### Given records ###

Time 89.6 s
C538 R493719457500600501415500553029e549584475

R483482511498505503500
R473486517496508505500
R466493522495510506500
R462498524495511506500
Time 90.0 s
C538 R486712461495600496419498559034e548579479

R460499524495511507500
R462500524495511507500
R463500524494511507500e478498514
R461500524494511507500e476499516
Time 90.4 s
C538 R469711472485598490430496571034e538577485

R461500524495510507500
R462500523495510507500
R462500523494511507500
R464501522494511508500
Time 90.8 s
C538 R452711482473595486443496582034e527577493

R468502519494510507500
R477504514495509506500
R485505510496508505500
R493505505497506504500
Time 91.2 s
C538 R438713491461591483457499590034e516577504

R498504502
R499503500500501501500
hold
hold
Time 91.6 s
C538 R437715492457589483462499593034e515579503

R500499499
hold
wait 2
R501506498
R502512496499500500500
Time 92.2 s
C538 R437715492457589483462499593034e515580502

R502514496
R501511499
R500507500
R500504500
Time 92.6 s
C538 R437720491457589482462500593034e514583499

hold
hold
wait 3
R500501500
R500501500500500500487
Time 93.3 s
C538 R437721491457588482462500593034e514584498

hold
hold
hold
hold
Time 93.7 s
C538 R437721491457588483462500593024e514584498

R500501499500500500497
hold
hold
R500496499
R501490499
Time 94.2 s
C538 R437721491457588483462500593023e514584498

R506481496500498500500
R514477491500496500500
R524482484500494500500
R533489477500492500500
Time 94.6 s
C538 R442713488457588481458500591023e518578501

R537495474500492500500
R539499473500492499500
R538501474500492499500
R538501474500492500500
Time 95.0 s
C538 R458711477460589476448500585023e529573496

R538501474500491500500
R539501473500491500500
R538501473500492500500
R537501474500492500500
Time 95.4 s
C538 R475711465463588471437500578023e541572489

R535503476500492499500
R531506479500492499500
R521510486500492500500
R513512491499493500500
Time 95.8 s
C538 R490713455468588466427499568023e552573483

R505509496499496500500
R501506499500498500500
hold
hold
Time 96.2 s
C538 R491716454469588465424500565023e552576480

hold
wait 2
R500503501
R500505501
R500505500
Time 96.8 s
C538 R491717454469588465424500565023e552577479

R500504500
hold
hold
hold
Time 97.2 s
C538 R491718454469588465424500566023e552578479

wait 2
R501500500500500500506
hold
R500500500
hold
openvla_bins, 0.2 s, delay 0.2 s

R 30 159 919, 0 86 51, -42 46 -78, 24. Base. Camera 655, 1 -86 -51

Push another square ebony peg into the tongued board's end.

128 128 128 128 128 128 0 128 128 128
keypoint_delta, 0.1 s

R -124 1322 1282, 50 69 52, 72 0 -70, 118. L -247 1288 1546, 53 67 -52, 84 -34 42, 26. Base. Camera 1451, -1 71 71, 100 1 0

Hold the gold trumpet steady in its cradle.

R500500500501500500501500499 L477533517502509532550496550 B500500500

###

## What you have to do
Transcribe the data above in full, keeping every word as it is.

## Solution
Time 89.6 s
C538 R493719457500600501415500553029e549584475

R483482511498505503500
R473486517496508505500
R466493522495510506500
R462498524495511506500
Time 90.0 s
C538 R486712461495600496419498559034e548579479

R460499524495511507500
R462500524495511507500
R463500524494511507500e478498514
R461500524494511507500e476499516
Time 90.4 s
C538 R469711472485598490430496571034e538577485

R461500524495510507500
R462500523495510507500
R462500523494511507500
R464501522494511508500
Time 90.8 s
C538 R452711482473595486443496582034e527577493

R468502519494510507500
R477504514495509506500
R485505510496508505500
R493505505497506504500
Time 91.2 s
C538 R438713491461591483457499590034e516577504

R498504502
R499503500500501501500
hold
hold
Time 91.6 s
C538 R437715492457589483462499593034e515579503

R500499499
hold
wait 2
R501506498
R502512496499500500500
Time 92.2 s
C538 R437715492457589483462499593034e515580502

R502514496
R501511499
R500507500
R500504500
Time 92.6 s
C538 R437720491457589482462500593034e514583499

hold
hold
wait 3
R500501500
R500501500500500500487
Time 93.3 s
C538 R437721491457588482462500593034e514584498

hold
hold
hold
hold
Time 93.7 s
C538 R437721491457588483462500593024e514584498

R500501499500500500497
hold
hold
R500496499
R501490499
Time 94.2 s
C538 R437721491457588483462500593023e514584498

R506481496500498500500
R514477491500496500500
R524482484500494500500
R533489477500492500500
Time 94.6 s
C538 R442713488457588481458500591023e518578501

R537495474500492500500
R539499473500492499500
R538501474500492499500
R538501474500492500500
Time 95.0 s
C538 R458711477460589476448500585023e529573496

R538501474500491500500
R539501473500491500500
R538501473500492500500
R537501474500492500500
Time 95.4 s
C538 R475711465463588471437500578023e541572489

R535503476500492499500
R531506479500492499500
R521510486500492500500
R513512491499493500500
Time 95.8 s
C538 R490713455468588466427499568023e552573483

R505509496499496500500
R501506499500498500500
hold
hold
Time 96.2 s
C538 R491716454469588465424500565023e552576480

hold
wait 2
R500503501
R500505501
R500505500
Time 96.8 s
C538 R491717454469588465424500565023e552577479

R500504500
hold
hold
hold
Time 97.2 s
C538 R491718454469588465424500566023e552578479

wait 2
R501500500500500500506
hold
R500500500
hold
openvla_bins, 0.2 s, delay 0.2 s

R 30 159 919, 0 86 51, -42 46 -78, 24. Base. Camera 655, 1 -86 -51

Push another square ebony peg into the tongued board's end.

128 128 128 128 128 128 0 128 128 128
keypoint_delta, 0.1 s

R -124 1322 1282, 50 69 52, 72 0 -70, 118. L -247 1288 1546, 53 67 -52, 84 -34 42, 26. Base. Camera 1451, -1 71 71, 100 1 0

Hold the gold trumpet steady in its cradle.

R500500500501500500501500499 L477533517502509532550496550 B500500500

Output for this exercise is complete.